Acórdão de 2º Grau

Tarifas 0832781-66.2022.8.18.0140


Ementa

EMENTA APELAÇÃO CÍVEL. AÇÃO DECLARATÓRIA DE INEXISTÊNCIA CONTRATUAL C/C REPETIÇÃO DE INDÉBITO C/C DANOS MORAIS. CONTRATO NÃO APRESENTADO. TRANSFERÊNCIA DO VALOR SUPOSTAMENTE CONTRATADO NÃO COMPROVADA. DANO MORAL CONFIGURADO. DEVOLUÇÃO EM DOBRO. RECURSO CONHECIDO E PARCIALMENTE PROVIDO. 1. É notória a má-fé da instituição financeira, diante da ausência de comprovação da transferência dos valores à conta de titularidade da parte autora, estando patente a ilegalidade e arbitrariedade dos descontos no benefício previdenciário da referida. 2. Em relação aos danos morais entendo que o referido pleito merece prosperar. Mais do que um mero aborrecimento patente o constrangimento e angústia, pois a parte autora teve seus parcos proventos reduzidos, sem que a instituição financeira requerida/apelada cumprisse com os requisitos mínimos de contratação, que apesar de oportunizado não apresentou contrato firmado com o autor. 3. No que tange ao quantum a ser arbitrado a título de ressarcimento por danos morias tenho que, ressalvada a notória dificuldade da fixação de valores a serem pagos a título de indenização por danos morais, tendo em vista a inexistência legal de critérios objetivos para seu arbitramento, o julgador deve observar os princípios da proporcionalidade e razoabilidade. 4. Dessa forma, levando em consideração o potencial econômico do Apelado, as circunstâncias e a extensão do evento danoso, assim como os inúmeros precedentes desta 1a Câmara Especializada Cível, entendo ser justo e razoável fixar danos morais no valor de R$ 5.000,00 (cinco mil reais). 5. Apelação conhecida e provida em parte. (TJPI - APELAÇÃO CÍVEL 0832781-66.2022.8.18.0140 - Relator: ADERSON ANTONIO BRITO NOGUEIRA - 1ª Câmara Especializada Cível - Data 22/04/2024 )

Acórdão


ÓRGÃO JULGADOR : 1ª Câmara Especializada Cível

APELAÇÃO CÍVEL (198) No 0832781-66.2022.8.18.0140

APELANTE: FRANCISCO BEZERRA DE SOUSA

Advogado(s) do reclamante: CARLA THALYA MARQUES REIS REGISTRADO(A) CIVILMENTE COMO CARLA THALYA MARQUES REIS, LINDEMBERG FERREIRA SOARES CHAVES

APELADO: BANCO BRADESCO SA, BANCO BRADESCO S.A.
REPRESENTANTE: BANCO BRADESCO FINANCIAMENTOS S.A

Advogado(s) do reclamado: JOSE ALMIR DA ROCHA MENDES JUNIOR REGISTRADO(A) CIVILMENTE COMO JOSE ALMIR DA ROCHA MENDES JUNIOR

RELATOR(A): Desembargador ADERSON ANTONIO BRITO NOGUEIRA

 


EMENTA


 

 

EMENTA

 

APELAÇÃO CÍVEL. AÇÃO DECLARATÓRIA DE INEXISTÊNCIA CONTRATUAL C/C REPETIÇÃO DE INDÉBITO C/C DANOS MORAIS. CONTRATO NÃO APRESENTADO. TRANSFERÊNCIA DO VALOR SUPOSTAMENTE CONTRATADO NÃO COMPROVADA. DANO MORAL CONFIGURADO. DEVOLUÇÃO EM DOBRO. RECURSO CONHECIDO E PARCIALMENTE PROVIDO.

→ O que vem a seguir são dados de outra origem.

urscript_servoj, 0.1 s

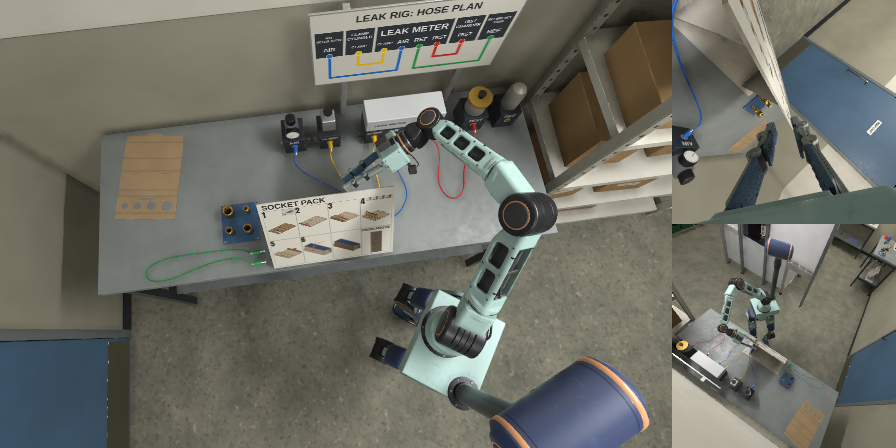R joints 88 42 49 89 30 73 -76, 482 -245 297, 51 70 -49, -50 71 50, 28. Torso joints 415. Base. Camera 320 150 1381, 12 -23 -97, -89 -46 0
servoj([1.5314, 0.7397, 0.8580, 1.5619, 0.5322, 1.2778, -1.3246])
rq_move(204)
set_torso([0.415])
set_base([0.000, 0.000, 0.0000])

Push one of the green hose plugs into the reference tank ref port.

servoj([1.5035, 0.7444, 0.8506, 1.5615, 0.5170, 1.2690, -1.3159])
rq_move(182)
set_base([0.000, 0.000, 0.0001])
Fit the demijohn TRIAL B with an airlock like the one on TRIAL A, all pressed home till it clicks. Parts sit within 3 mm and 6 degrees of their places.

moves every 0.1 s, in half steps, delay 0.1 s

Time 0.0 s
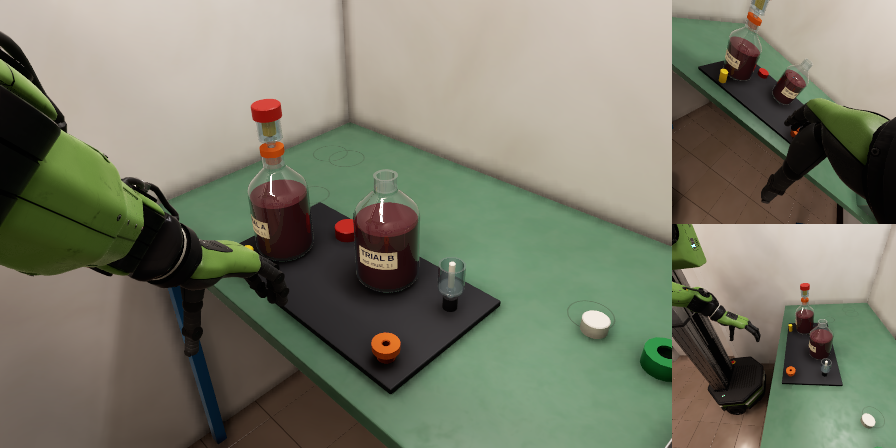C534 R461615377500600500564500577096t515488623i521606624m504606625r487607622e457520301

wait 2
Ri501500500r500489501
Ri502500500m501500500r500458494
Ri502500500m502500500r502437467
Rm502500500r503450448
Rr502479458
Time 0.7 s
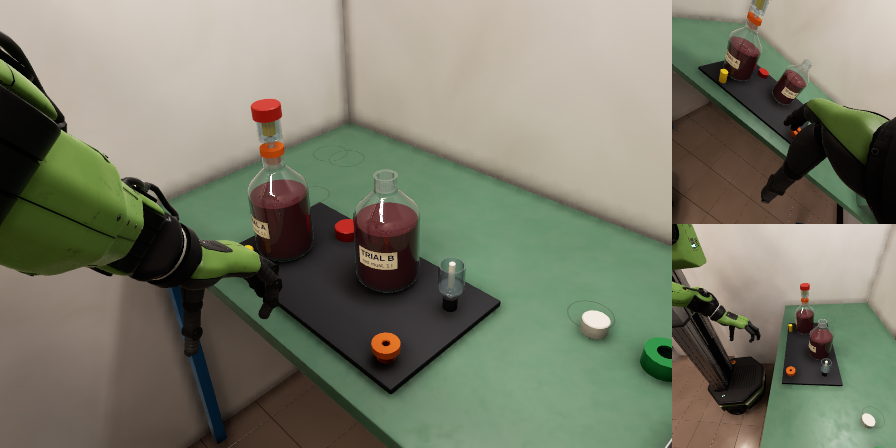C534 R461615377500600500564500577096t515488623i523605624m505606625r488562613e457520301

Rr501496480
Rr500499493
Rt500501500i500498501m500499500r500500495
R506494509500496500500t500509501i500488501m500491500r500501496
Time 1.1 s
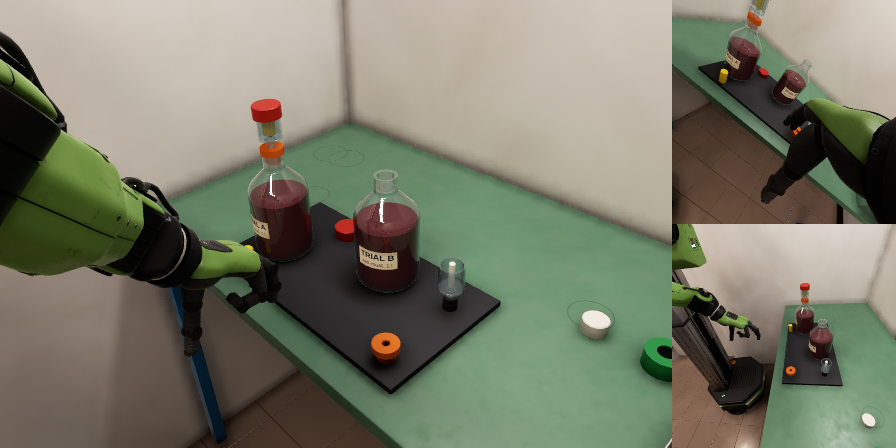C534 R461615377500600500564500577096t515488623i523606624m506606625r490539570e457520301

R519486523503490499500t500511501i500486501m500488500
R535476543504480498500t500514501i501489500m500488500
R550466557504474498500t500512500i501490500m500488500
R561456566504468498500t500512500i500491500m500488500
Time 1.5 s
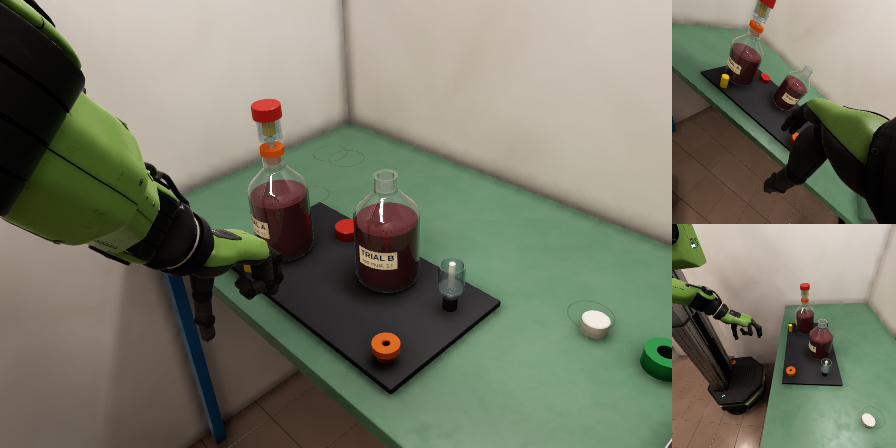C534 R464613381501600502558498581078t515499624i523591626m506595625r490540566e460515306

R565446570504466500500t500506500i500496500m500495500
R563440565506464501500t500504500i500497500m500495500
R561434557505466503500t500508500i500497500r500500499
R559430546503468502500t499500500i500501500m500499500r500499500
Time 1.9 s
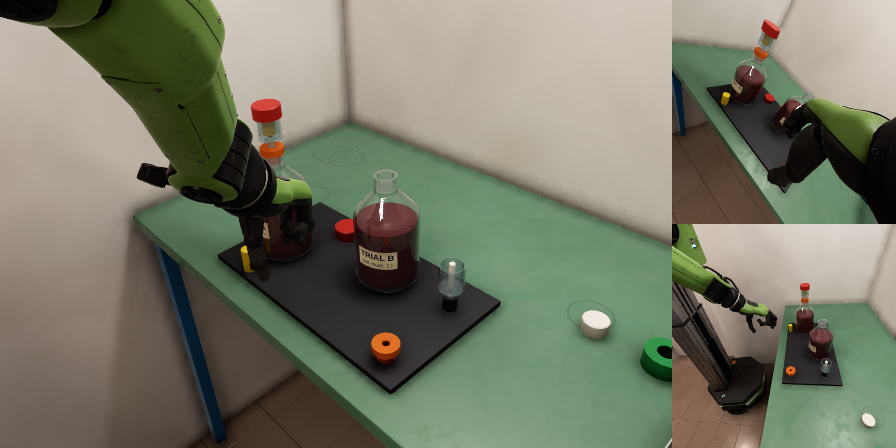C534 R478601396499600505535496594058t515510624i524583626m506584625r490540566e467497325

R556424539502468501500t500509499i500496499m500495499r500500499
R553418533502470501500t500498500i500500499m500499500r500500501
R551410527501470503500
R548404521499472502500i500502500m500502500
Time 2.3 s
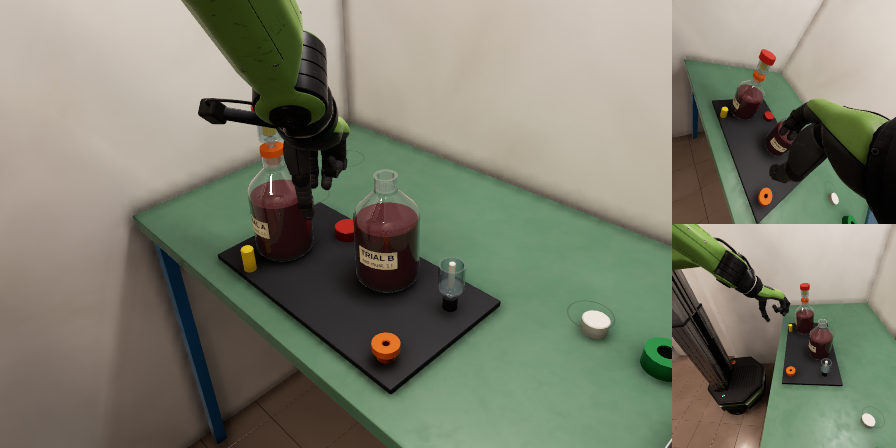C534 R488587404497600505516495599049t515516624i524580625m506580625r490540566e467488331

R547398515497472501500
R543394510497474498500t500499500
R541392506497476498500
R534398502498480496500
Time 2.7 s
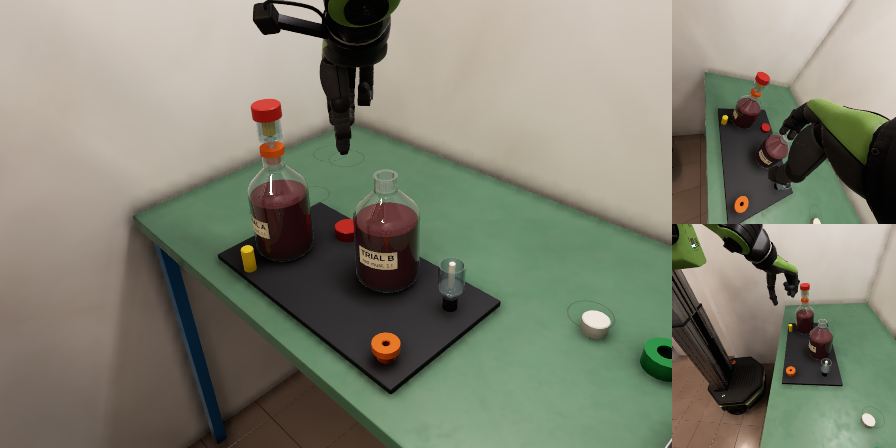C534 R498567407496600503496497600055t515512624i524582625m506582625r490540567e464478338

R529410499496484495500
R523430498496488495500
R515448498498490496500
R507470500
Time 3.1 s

1. É notória a má-fé da instituição financeira, diante da ausência de comprovação da transferência dos valores à conta de titularidade da parte autora, estando patente a ilegalidade e arbitrariedade dos descontos no benefício previdenciário da referida.

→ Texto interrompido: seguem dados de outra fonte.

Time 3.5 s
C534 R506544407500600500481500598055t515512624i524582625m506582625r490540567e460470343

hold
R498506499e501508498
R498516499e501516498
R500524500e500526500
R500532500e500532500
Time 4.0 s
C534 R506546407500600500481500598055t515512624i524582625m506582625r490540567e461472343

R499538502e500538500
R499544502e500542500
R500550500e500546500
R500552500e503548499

2. Em relação aos danos morais entendo que o referido pleito merece prosperar. Mais do que um mero aborrecimento patente o constrangimento e angústia, pois a parte autora teve seus parcos proventos reduzidos, sem que a instituição financeira requerida/apelada cumprisse com os requisitos mínimos de contratação, que apesar de oportunizado não apresentou contrato firmado com o autor.

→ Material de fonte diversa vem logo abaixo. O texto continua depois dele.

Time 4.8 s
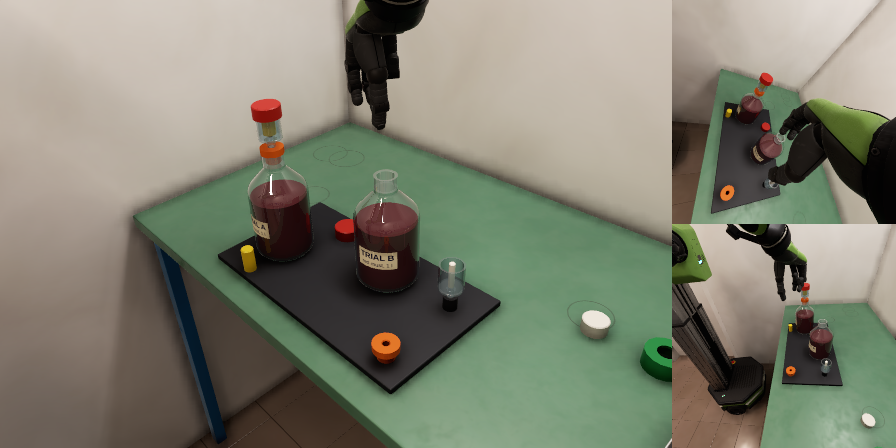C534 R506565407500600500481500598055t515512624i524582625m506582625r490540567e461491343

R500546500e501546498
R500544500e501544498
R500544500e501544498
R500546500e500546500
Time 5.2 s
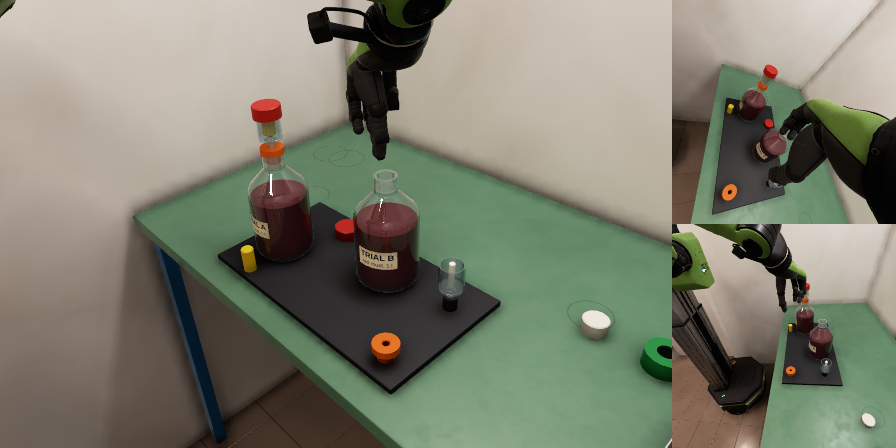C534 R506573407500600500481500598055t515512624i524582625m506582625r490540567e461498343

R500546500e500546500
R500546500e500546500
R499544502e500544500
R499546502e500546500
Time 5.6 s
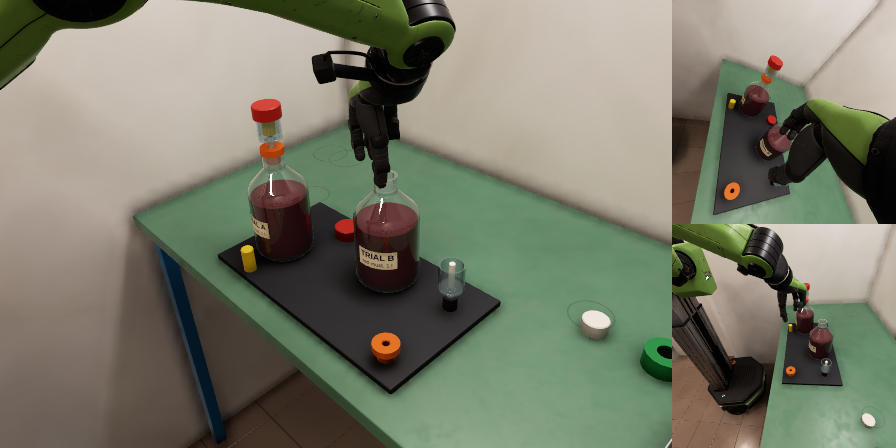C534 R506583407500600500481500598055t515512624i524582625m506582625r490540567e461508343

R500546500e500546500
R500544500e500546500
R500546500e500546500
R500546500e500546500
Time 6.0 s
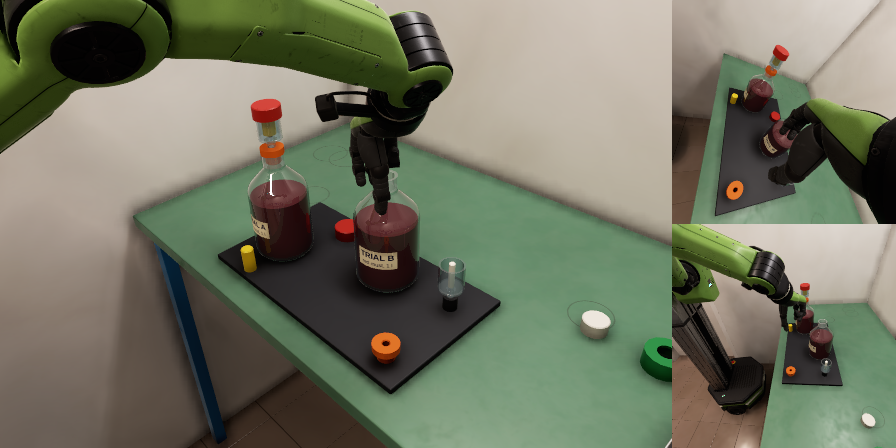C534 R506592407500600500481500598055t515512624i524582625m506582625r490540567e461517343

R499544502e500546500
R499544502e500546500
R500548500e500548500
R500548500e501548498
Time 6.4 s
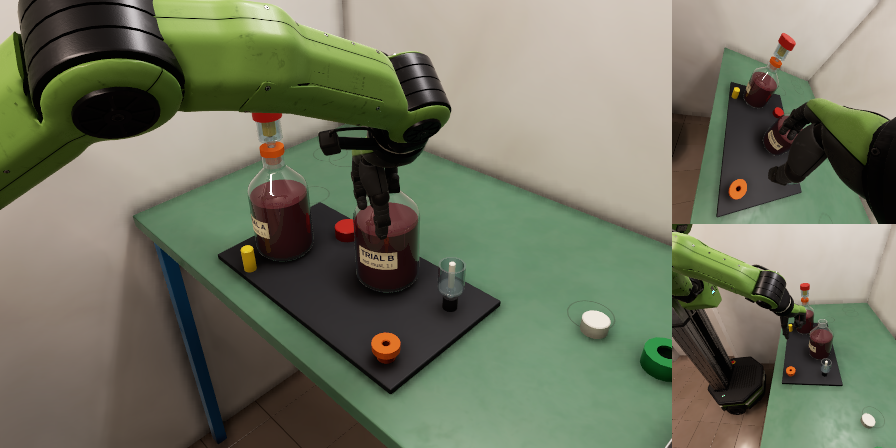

3. No que tange ao quantum a ser arbitrado a título de ressarcimento por danos morias tenho que, ressalvada a notória dificuldade da fixação de valores a serem pagos a título de indenização por danos morais, tendo em vista a inexistência legal de critérios objetivos para seu arbitramento, o julgador deve observar os princípios da proporcionalidade e razoabilidade.

4. Dessa forma, levando em consideração o potencial econômico do Apelado, as circunstâncias e a extensão do evento danoso, assim como os inúmeros precedentes desta 1a Câmara Especializada Cível, entendo ser justo e razoável fixar danos morais no valor de R$ 5.000,00 (cinco mil reais).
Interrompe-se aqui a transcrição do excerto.